Bemerkenswert – und in der Ausstellung plausibel dargelegt – ist, dass Teile solchen Parallelglaubens sich aus den kanonisierten Formen der Religion entwickelten, also im eigentlichen Sinn als abergläubisch verstanden werden: Heilige Längen etwa sind Papier- oder Textilstreifen in der „Länge“ diverser Heiliger, die mit Gebeten und Abbildungen bedruckt sind. Zur Erleichterung einer Geburt, zum Schutz vor Zauber und Krankheiten wurden die Längen als Amulette am Körper getragen. Magische Heilpraktiken, wiederum auf die Lebensgeschichte von Heiligen rekurrierend, waren mit Opferringen verbunden. Binden und Lösen wird auf die Gebete des Hl. Leonhard zurückgeführt, die bewirkten, dass Gefangene von ihren Ketten befreit wurden. Der Opferring aus gedrehtem Eisen wurde bei Kopfschmerzen aufgesetzt, damit der Altar umrundet und der Ring als Votivgabe hinterlassen. Man war von seinen Schmerzen entbunden. Was es mit solchen Dingen und Praktiken auf sich hat, davon erzählt an mehreren Hörstationen der Schriftsteller Bodo Hell.

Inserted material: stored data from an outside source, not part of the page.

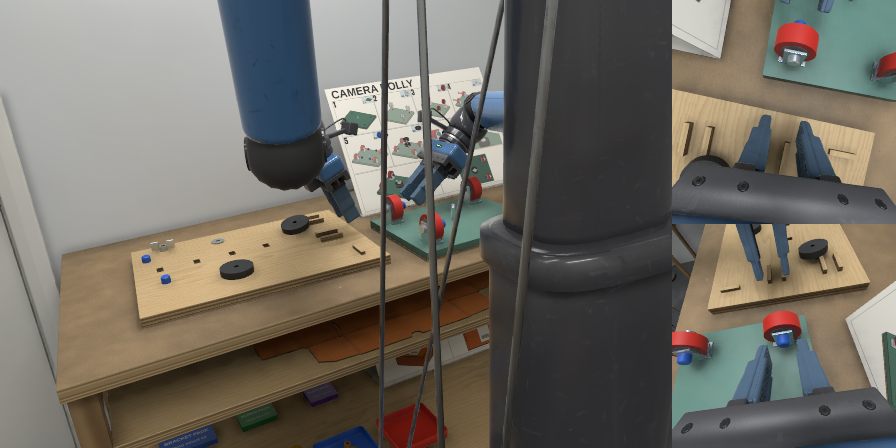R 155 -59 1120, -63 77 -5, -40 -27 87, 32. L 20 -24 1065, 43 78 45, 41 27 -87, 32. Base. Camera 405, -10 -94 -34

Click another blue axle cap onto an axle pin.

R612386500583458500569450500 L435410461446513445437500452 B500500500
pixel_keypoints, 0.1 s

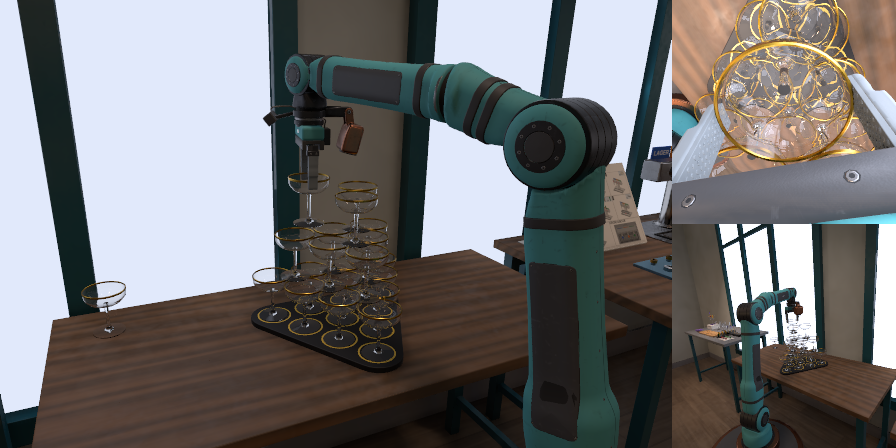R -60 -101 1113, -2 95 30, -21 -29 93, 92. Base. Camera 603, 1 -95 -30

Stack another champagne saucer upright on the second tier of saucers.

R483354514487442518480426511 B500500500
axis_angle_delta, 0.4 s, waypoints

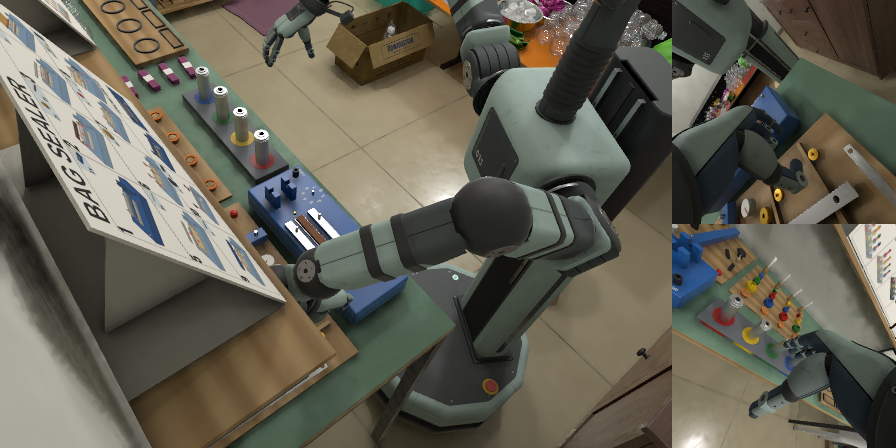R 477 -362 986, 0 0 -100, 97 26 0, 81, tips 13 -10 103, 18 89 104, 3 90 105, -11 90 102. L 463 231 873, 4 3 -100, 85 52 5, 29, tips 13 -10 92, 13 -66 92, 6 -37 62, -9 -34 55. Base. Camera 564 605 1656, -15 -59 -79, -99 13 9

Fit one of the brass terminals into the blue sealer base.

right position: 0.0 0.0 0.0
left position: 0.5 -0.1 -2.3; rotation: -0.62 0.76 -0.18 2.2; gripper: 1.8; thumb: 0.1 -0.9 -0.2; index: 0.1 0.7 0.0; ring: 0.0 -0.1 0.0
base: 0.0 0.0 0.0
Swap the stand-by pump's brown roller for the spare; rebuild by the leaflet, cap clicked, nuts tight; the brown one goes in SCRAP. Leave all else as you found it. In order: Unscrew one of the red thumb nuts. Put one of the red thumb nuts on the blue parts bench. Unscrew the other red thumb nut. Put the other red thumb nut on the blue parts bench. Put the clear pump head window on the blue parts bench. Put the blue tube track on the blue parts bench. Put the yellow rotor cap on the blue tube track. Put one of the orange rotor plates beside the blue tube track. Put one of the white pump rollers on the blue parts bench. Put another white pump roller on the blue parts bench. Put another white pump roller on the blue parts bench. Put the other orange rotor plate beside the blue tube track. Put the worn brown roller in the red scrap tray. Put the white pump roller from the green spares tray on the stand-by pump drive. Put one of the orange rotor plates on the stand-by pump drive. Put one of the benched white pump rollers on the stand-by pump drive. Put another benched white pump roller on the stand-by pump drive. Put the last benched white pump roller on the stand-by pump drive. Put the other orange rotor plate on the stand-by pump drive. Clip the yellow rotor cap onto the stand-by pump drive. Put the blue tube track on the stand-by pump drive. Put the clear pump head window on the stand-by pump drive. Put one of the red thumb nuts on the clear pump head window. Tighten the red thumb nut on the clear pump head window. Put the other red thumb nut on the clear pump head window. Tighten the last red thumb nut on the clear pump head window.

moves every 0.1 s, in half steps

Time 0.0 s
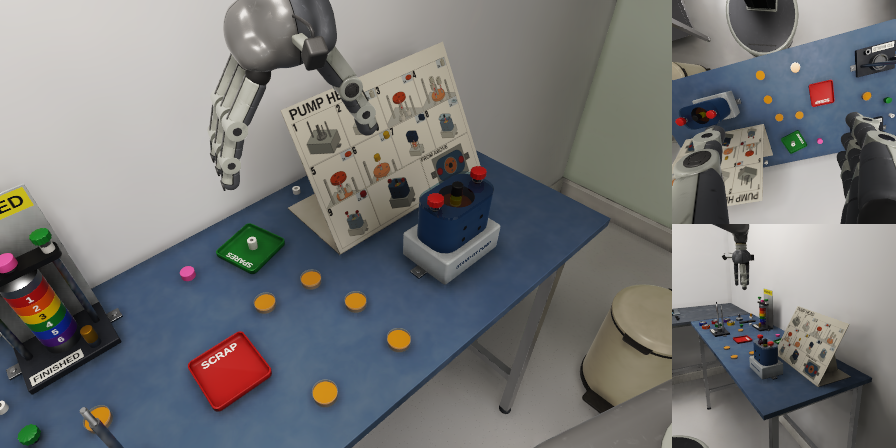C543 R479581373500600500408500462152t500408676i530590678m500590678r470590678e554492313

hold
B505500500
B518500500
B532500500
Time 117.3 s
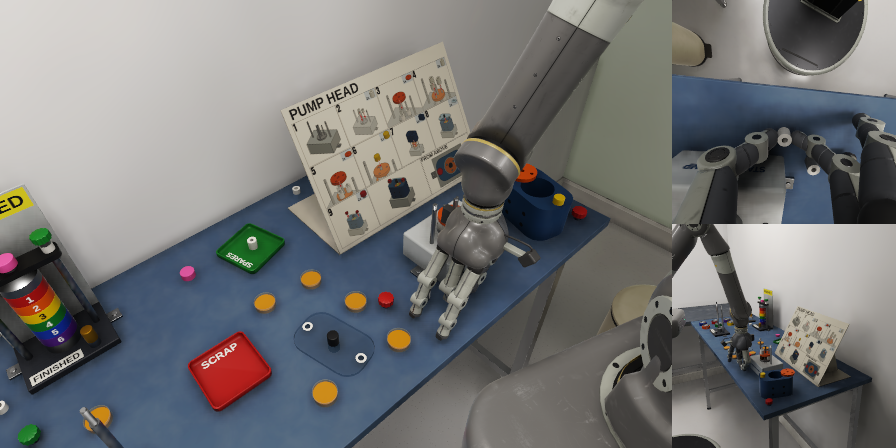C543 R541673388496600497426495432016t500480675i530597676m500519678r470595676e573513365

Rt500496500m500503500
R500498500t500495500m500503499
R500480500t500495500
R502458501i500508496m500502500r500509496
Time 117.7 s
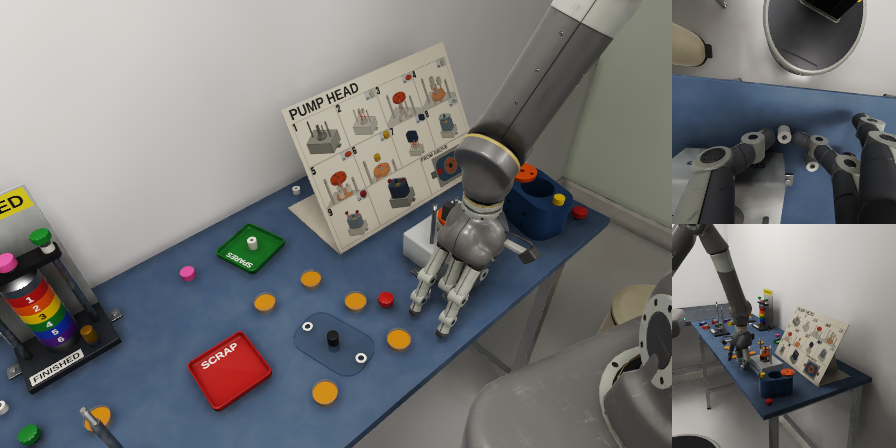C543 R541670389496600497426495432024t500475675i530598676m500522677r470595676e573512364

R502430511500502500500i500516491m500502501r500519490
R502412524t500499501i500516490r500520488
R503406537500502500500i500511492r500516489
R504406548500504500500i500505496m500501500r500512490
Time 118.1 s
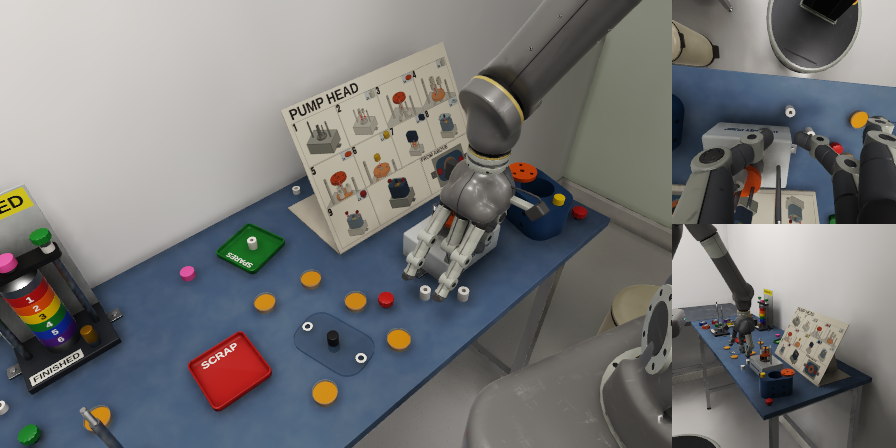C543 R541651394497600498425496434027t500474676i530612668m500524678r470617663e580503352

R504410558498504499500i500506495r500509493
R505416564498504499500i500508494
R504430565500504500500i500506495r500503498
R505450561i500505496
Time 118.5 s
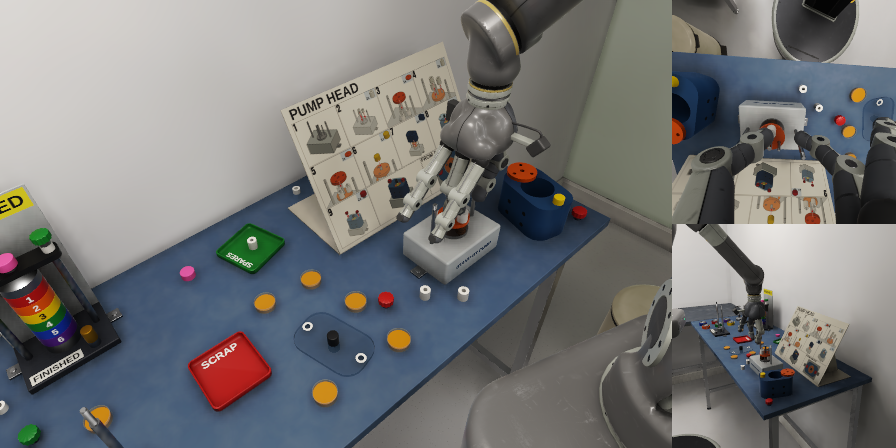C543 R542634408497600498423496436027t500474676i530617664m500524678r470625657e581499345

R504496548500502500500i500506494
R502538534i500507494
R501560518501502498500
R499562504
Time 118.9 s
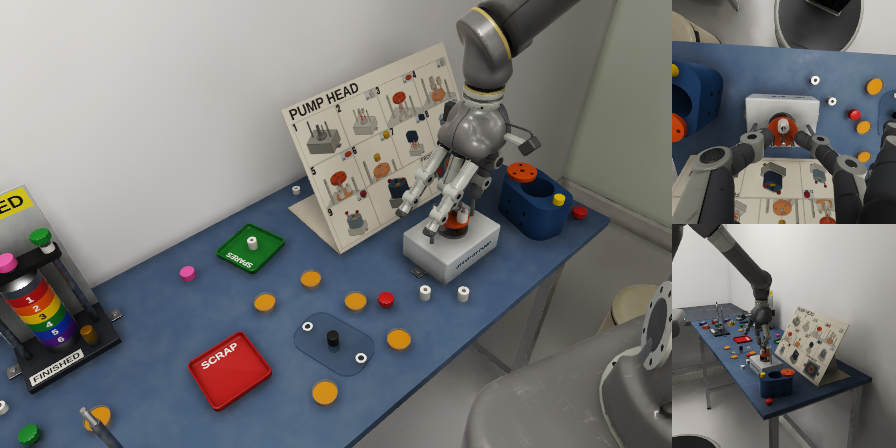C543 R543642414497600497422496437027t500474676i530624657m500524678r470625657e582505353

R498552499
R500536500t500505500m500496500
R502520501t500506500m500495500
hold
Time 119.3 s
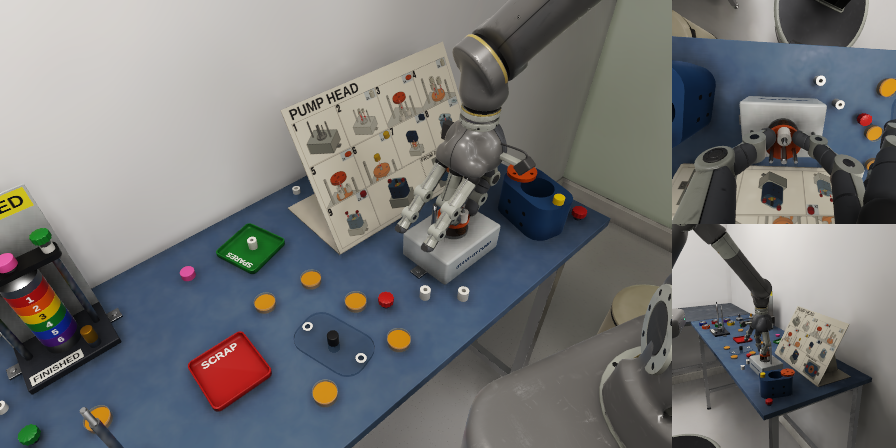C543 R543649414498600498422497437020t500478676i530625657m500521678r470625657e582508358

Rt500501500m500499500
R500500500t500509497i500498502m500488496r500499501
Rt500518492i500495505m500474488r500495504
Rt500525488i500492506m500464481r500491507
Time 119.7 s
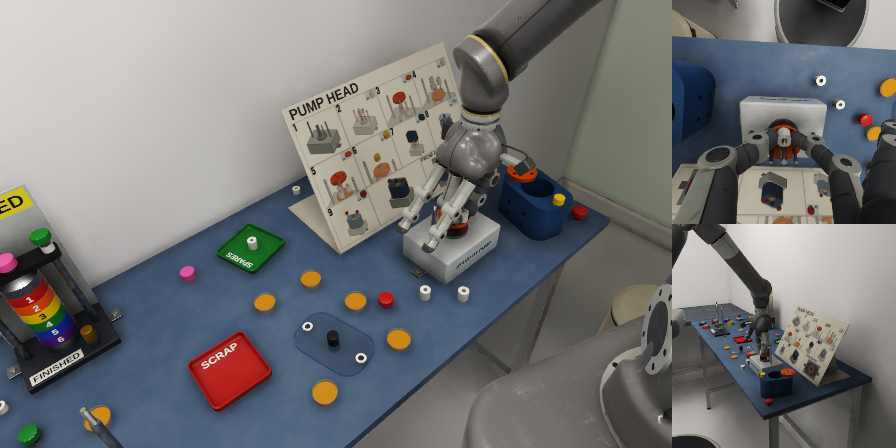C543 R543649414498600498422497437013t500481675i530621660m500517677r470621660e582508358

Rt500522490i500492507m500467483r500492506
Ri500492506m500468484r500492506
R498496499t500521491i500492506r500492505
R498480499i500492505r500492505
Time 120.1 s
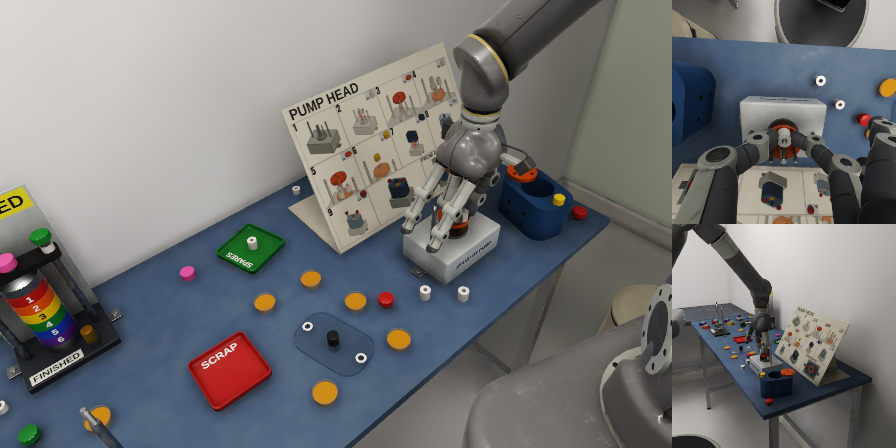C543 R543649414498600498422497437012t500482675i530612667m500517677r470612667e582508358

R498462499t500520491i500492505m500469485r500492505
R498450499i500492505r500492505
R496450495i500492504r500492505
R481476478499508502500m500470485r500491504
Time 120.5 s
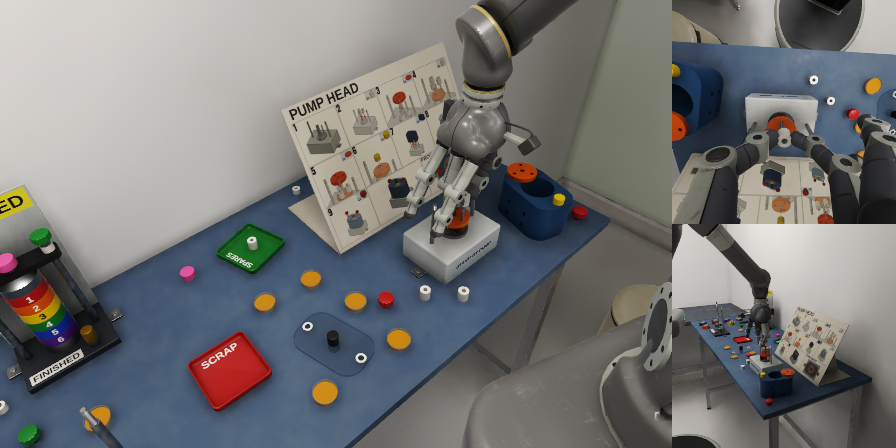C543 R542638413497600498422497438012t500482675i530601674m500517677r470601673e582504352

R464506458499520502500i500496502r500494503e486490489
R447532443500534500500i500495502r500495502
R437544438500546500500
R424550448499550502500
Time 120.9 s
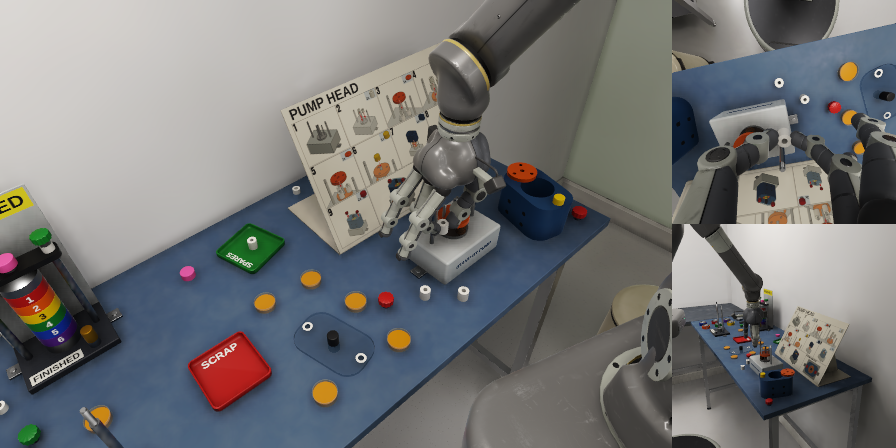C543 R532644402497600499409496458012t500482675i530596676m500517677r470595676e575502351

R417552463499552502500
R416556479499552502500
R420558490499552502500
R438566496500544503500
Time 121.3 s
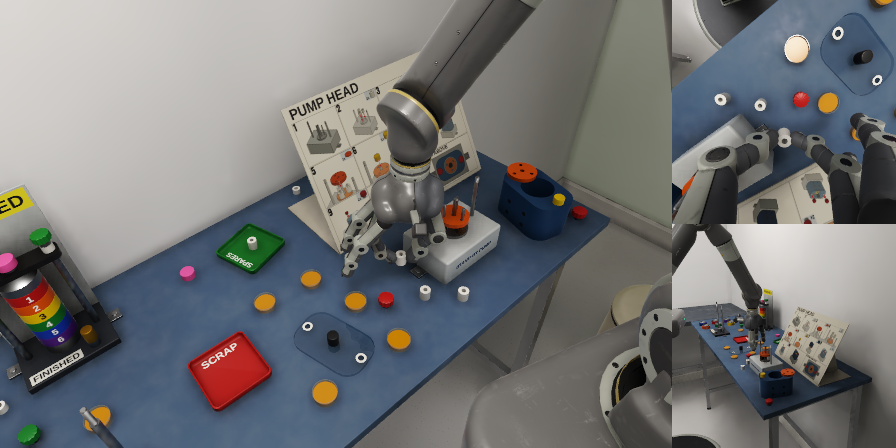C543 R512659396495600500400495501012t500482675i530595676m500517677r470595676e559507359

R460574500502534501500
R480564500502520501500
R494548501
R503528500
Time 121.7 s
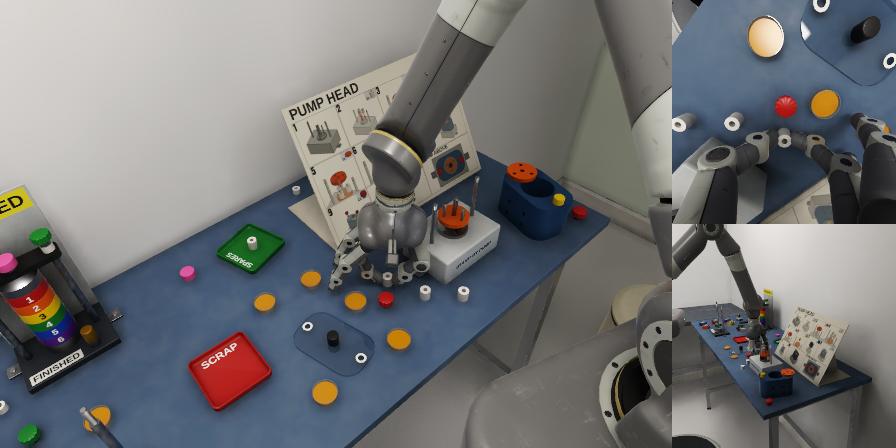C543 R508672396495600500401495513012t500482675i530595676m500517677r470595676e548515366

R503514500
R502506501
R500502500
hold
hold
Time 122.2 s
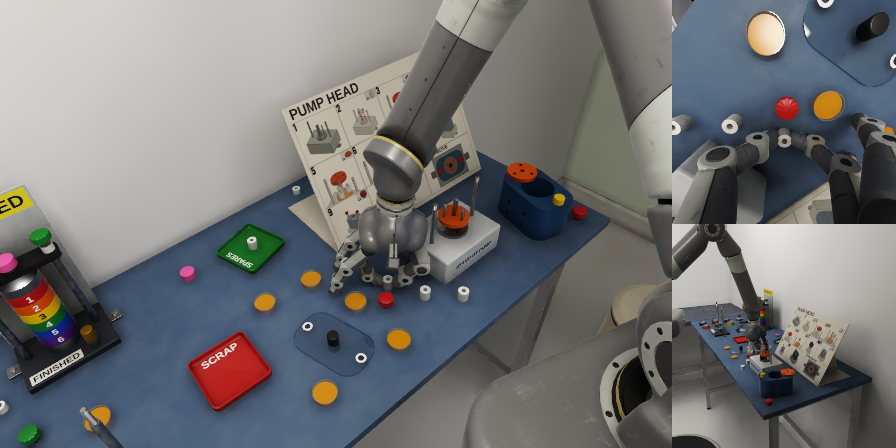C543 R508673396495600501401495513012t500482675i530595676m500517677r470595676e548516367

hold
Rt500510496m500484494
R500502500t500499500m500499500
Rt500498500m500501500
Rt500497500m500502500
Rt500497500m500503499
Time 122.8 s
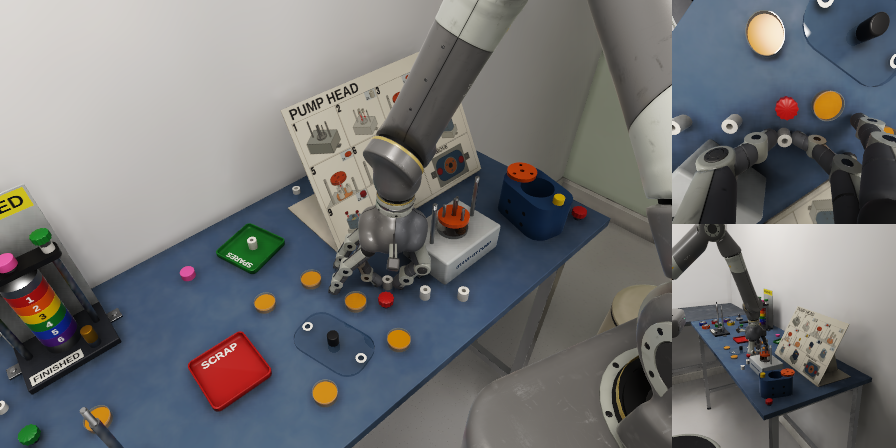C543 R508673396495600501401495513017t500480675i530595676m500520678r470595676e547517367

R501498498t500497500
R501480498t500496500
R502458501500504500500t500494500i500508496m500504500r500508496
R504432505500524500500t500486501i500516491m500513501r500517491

Aberglauben – Aberwissen beleuchtet aber auch gegenwärtige Phänomene wie die Suche nach den richtigen Lottozahlen, Freundschaftsbänder von Jugendlichen oder den zum Jahreswechsel verschenkten Glücksbringer. Um den bisherigen Sammlungsbestand zu ergänzen, erstellt das Landesmuseum Joanneum außerdem eine Datenbank, in der Bilder und Erzählungen von Ausstellungsbesuchern anonym verzeichnet werden.

Wer’s glaubt, darf sich im Volkskundemuseum umfassend geschützt (vielleicht versichert?) fühlen.